The job will be created using the normal procedure. Here we can set the desired default parameter values for the job instances.

 

Finally, we create Job Instances from our Job Template:

 

Now we can create job instances from our job template using the normal procedure. The parameters can be set (or modified from default values) during its creation configuration. Moreover, it is possible to create multiple job instances at once with different parameter values.
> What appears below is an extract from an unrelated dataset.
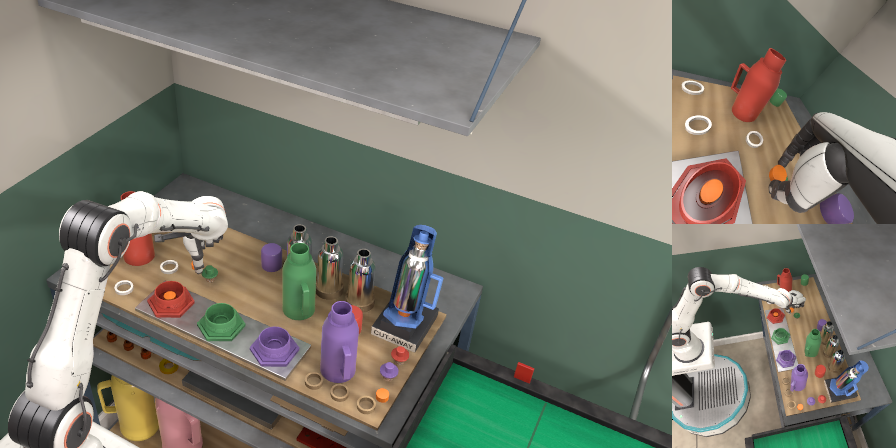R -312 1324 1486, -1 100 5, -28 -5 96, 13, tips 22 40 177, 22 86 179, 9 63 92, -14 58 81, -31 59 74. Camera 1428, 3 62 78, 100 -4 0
To do so, in “Define Runtime Parameters” in job instance creation we will set up parameters as “bulk edit” or “from file”. We can create multiple job instances by introducing a text with the following structure or uploading it using a JSON format file:

 

[

     {

          "PARAM1_JOB1": "param1_job1_value",

          "PARAM2_JOB1": "param2_job1_value",

          . . .

          "PARAMn_JOB1": "paramn_job1_value"

     },

     {

          "PARAM1_JOB2": "param1_job2_value",

          "PARAM2_JOB2": "param2_job2_value",

          . . .

          "PARAMn_JOB2": "paramn_job2_value"

     },

     {

          . . .

     },

     {

          "PARAM1_JOBm": "param1_jobm_value",

          "PARAM2_JOBm": "param2_jobm_value",

          . . .

          "PARAMn_JOBm": "paramn_jobm_value"

     }

]

 

Where m is the number of jobs that we want to create and n is the parameter number for a given job. When dealing with multiple data formats it is only necessary to pass the options parameters for that data format (given that the other options will not be used).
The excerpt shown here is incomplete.